The term Wiegand was originally used to refer to card reader technology which included the encoded credential, the reader and the interface (data format) between the reader and the access control electronics. 26 bit referred to the protocol of the data on the card.

Proximity credentials and readers currently hold the majority of the market share, and typically use the Wiegand interface and 26 bit encoding.

The Wiegand credential and reader once ruled as the most popular reader/credentials, and are still offered, but Wiegand readers have a big disadvantage compared to proximity. Although the Wiegand reader was totally sealed and extremely robust, performing a card read required physical contact between the reader and the credential to gain access, whereas the proximity does not. The need to manipulate the credential in the reader slowed down throughput. The proximity reader was far more convenient and reliable.

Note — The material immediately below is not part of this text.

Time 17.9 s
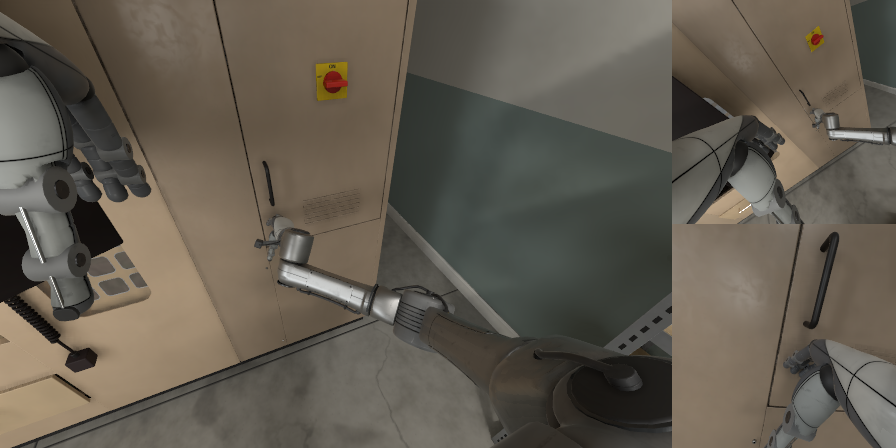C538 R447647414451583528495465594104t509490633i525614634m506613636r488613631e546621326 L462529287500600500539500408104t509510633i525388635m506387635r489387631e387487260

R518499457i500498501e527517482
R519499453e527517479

The other disadvantage was that the credentials had to be factory ordered, since they were encoded during the manufacturing process.

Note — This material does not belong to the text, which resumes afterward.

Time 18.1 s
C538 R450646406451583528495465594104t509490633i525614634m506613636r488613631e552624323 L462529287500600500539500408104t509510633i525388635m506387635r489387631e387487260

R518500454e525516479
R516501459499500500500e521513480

The evolution of the manufacturing engineering and the economies of scale (lowered cost as quantities increase) also contributed to Wiegand’s loss of market, and proximity’s gain in popularity.

The “Wiegand Effect” was invented by John R. Wiegand, and it took him 40 years to do it. It is based on the phenomenon of what occurs when specially manufactured wire passes through a magnetic field.

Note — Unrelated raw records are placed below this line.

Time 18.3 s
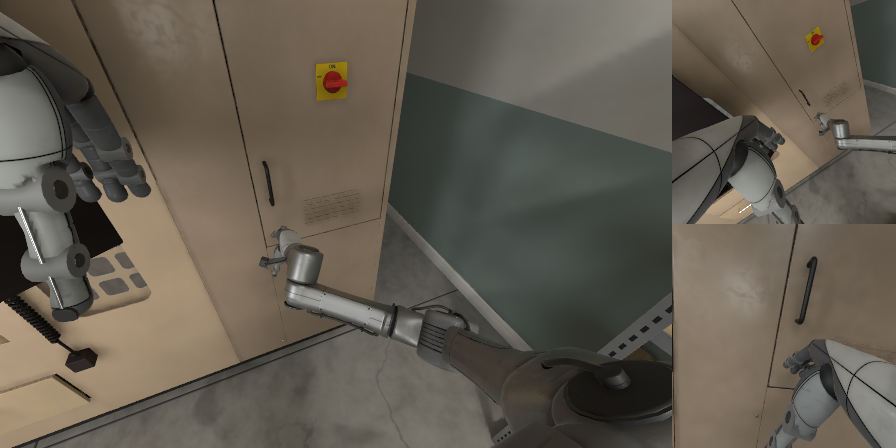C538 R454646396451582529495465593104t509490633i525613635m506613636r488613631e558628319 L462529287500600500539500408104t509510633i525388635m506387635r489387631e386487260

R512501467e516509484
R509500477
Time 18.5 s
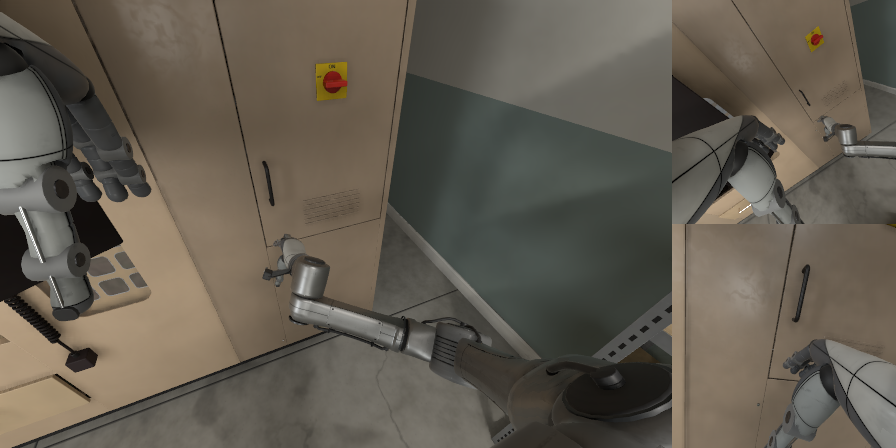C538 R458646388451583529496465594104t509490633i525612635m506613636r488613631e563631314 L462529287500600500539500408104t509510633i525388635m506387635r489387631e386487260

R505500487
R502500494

Unlike magstripe, where the ferrous material on the credential is magnetized with the data pattern, the Wiegand card is embedded with small wires in a specific pattern. When the card is passed through the magnetic field in the reader, measurable fluctuations in the wires embedded in the card are sensed by the reader sensor, and buffered into a Wiegand bit stream. The Wiegand Interface is a buffering circuit which generates data as “1” and “0” data pulses.

The Wiegand interface requires three conductors; DATA-1; DATA-0; and DATA RTN. Additional conductors are required if audible (beeper) and visual (LED) control on the reader is desired.

The DATA-1 and DATA-0 lines are held ‘high’ at 5 VDC, and go to ground in a pattern which represents the data on the credential. The timing of the pattern and other parameters of the data stream is generated by the Wiegand interface circuitry in the reader.

Some reader manufacturers indicate that 500-foot cable lengths between the reader and the access controller are allowable, and shielded multiconductor is specified. More conservative cable lengths are cited in access control product documentation, depending on the manufacturer. As a practical matter, if your controller is 500 feet from your door, you are going to have to deal with other performance issues besides bad card reads.

In difficult installation environments, reader performance can be enhanced by grounding the reader end of the shield. Also range extender and multiplexer modules are available for long cable runs or high noise environments which will provide good reader data transmission, and eliminate voltage drop problems.

Hardly obsolete, the Wiegand Effect is used in other technologies besides access control.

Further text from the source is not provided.